A/N: For the 20 Years at Sea event over on Tumblr, Day 11: Backstory (cross-posted). Zoro doesn't care about anyone's story, nope he really doesn't.
Straw-Hat History
Zoro had been the first member of the crew, he had been there to at least glimpse how the others had joined. Had been there to vaguely get the rundown of their stories, their reasons for their dreams, why Luffy chose them. Even if he didn't care to know or listen too closely.
He had listened sleepily when it had only been the two of them in their little skiff when his then new captain had rambled about the reason and person behind his dream to be Pirate King. But all that had really mattered to the older man at the was that his captain understood having a dream that was so big that other people didn't understand.
Zoro wasn't a very talkative man, hadn't ever felt the need to fill the silence with needless words. Even so, if one of the crew had ever asked the why behind his dream even half seriously, he will tell them about Kuina, about the promise and the sword and all the training he had put himself through. But as of yet, none of them had. Not that he cared.

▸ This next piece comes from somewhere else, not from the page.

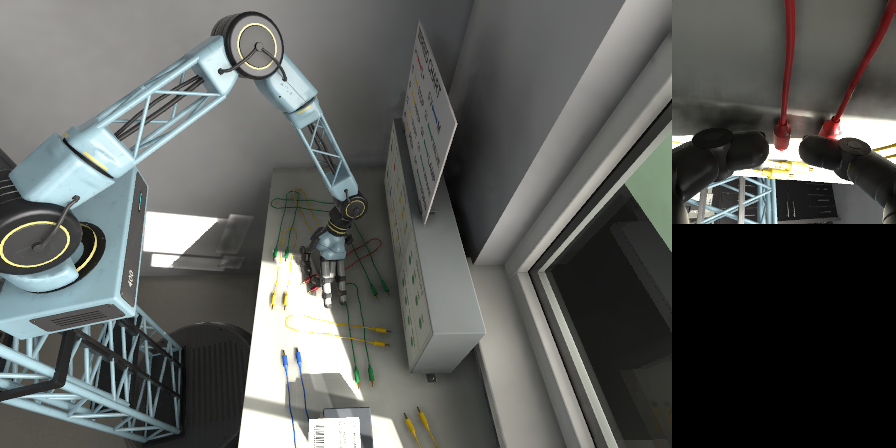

Zoro had also been there, off to the side, when the woman who identified herself as Nami's sister had told the violent history that had explained the sharp edges he had seen in the navigator's eyes. He had sat half asleep, still listening even if the others hadn't truly cared the reason behind the need for them to deal with the fishmen to get their navigator back. All he had cared for at the time was that his Captain had decided that that was what Nami was theirs and that was what they needed to do.

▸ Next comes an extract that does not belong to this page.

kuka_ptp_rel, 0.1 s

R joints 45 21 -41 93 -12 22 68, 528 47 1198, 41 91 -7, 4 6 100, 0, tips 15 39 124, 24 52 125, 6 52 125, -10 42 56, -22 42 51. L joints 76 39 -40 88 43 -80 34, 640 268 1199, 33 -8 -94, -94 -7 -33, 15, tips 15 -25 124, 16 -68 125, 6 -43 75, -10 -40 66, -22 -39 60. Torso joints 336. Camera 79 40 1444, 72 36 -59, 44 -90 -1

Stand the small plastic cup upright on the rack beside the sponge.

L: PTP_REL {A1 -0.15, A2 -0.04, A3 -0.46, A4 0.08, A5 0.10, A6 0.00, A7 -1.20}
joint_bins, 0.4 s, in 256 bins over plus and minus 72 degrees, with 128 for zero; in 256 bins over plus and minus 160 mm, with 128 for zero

Usopp had never hidden anything of his true story, as long as the person was willing to shift through the lies and exaggerations in his stories. The long-nose's story was the one that Zoro had heard the most, shared as it was often, and loudly, across the deck of the Straw-Hat's ships while the swordsman trains or naps.
The Curly-brows story was the most mysterious one to the green haired man (maybe only a little bit more so than Luffy's, and only because the rubberman had tended to babble into the silence in the beginning). All he had put together was that it had something to do with the old one-legged chef, hunger and food. Not that he cared or anything.
Little Chopper's full story was the one that Zoro hadn't been close enough to hear at the island, but the reindeer wore his insecurity in his stance with strangers, his history in his need to be a good doctor. In his tears at the pink snow that had fallen as they left Drum, and his breathing "sakura" and babbling about his home now being able to heal. Not that Zoro had been attempting to listen too closely at the time.
Robin's story had practically been yelled at them over the gap between where the crew had stood and she had been held hostage. Zoro would have had to be deaf to not hear to not be able to put together what the Government man was saying and the sadness and distance the woman had held in her eyes when he bothered to look.
Franky's had been quietly given, in pieces, by Iceburg, by members of the "Franky Family" and even by Franky himself. By that point, in Water 7, Zoro had given up trying to avoid the stories of his crew mates, resigned to hearing them despite his lack of care for such things.
Brook's had been given quietly, sitting beside the lazy swordsman while he held his usual night watch. The skeleton had quietly played his violin as he spoke, almost singing, telling it like the bards he had occasionally heard tell their stories, before. Zoro was a night owl, more happy to be awake under the stars than with the sun, and if his new nakama needed to let his story free, he will willingly listen.